From: Commercial Trust 26 April 2017 14:33 PM

Commercial Trust
This is a very interesting response Simon, and you make some great points. It's quite clear that neither measure (I don't count the revocation of the wear and tear allowance alongside the stamp duty surcharge or finance cost relief restriction) is intended to adversely affect institutional investors, and the government has made no secret that it wishes to encourage this type of investment. Since the publication of the Montague Report in 2012, the government has been overly concerned with how best to encourage institutional investment. Evidently the Treasury and DCLG are convinced that large-scale build-to-let schemes are the way to solve the housing crisis. But to be attractive to institutional investors, the returns from this type of investment need to be predictably high. So either rental returns need to be high (meaning prohibitive rents), property prices need to keep rising, or both. This is why I don't believe the rhetoric of helping first-time buyers. The government and the Bank of England are doing everything in their power to prevent house prices from falling – in other words, becoming affordable.
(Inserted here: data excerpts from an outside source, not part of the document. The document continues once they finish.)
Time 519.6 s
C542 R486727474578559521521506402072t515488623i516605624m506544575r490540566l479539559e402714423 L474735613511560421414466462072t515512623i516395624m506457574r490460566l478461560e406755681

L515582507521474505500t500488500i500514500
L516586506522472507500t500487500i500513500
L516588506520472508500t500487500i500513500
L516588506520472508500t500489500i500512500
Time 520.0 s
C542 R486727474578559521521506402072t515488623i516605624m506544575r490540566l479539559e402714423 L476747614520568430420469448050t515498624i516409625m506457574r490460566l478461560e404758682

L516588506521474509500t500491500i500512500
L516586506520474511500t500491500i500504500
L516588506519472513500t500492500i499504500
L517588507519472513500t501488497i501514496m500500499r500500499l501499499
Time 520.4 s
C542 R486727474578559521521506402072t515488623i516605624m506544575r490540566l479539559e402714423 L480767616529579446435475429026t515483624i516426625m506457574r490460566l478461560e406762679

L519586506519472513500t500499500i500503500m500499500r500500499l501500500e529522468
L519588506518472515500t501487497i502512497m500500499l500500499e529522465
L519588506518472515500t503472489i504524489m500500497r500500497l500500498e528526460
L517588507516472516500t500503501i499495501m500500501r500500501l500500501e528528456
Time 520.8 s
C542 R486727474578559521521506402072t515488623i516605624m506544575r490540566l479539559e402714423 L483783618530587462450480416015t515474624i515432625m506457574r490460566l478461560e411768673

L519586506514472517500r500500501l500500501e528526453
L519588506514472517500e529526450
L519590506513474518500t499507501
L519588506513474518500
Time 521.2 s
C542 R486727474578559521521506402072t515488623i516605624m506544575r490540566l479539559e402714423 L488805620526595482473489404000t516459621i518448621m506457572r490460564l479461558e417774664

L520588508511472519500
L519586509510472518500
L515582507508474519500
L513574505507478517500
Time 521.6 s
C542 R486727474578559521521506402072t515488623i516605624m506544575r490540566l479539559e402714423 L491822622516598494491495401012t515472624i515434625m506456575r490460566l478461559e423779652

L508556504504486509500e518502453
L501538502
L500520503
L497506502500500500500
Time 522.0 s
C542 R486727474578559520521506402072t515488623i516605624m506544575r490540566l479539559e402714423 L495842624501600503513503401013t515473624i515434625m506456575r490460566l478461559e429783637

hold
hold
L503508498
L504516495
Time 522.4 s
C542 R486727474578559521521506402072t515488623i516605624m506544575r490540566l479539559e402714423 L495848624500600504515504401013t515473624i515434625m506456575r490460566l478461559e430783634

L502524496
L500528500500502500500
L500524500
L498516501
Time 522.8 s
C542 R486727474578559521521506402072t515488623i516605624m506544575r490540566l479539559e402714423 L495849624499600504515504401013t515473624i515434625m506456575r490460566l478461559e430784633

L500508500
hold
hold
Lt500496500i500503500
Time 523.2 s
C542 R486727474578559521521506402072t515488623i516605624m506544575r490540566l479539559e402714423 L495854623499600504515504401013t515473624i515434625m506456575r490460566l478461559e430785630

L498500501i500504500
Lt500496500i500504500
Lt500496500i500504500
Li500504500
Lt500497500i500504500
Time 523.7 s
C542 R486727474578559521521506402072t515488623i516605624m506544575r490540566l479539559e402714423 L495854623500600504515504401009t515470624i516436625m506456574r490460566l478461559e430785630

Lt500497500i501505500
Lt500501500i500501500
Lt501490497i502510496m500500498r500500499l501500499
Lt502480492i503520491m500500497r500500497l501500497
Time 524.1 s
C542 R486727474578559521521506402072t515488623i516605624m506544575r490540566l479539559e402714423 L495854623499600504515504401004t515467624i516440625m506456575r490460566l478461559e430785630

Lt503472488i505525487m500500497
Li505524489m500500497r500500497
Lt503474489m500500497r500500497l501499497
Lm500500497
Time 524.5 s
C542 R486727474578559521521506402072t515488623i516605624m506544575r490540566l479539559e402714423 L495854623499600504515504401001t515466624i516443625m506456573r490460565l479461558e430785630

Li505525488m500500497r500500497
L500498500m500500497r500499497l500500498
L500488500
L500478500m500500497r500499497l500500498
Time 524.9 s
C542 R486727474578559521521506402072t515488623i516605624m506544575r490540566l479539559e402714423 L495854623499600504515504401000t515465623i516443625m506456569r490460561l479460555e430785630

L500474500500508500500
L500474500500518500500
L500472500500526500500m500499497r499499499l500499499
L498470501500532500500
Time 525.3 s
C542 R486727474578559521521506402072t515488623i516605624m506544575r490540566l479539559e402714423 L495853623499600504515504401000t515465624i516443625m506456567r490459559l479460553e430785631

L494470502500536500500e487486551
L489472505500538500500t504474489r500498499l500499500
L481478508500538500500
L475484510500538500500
This includes deterring highly-geared investment from private individuals (by restricting buy to let mortgage interest relief) and, potentially, preventing lenders from issuing high-LTV or low-DSCR loans by enabling the Financial Policy Committee to intervene in the sector. So what is the motive? Are the government hoping for an exodus of private investors, enabling institutions to snap up the leftover properties on the cheap? Risky, as if house prices fall, they will take the economy with them; owner-occupiers will become less wealthy in relative terms, consumer spending will fall and credit loss rates will rise. (Does this sound familiar?) More likely is that the government hopes to maintain the current status quo vis a vis prices whilst affecting a transition from a privately driven to institutionally driven sector. Thus, large landlords are encouraged to incorporate, whilst small landlords are penalised and encouraged to sell, probably at a loss. In an ideal world, the housing market would offer affordable and flexible accommodation across all tenures, provided by a mixture of private, institutional and social investment. But several decades of gross mismanagement of the nation's housing have, sadly, made this extremely difficult to provide.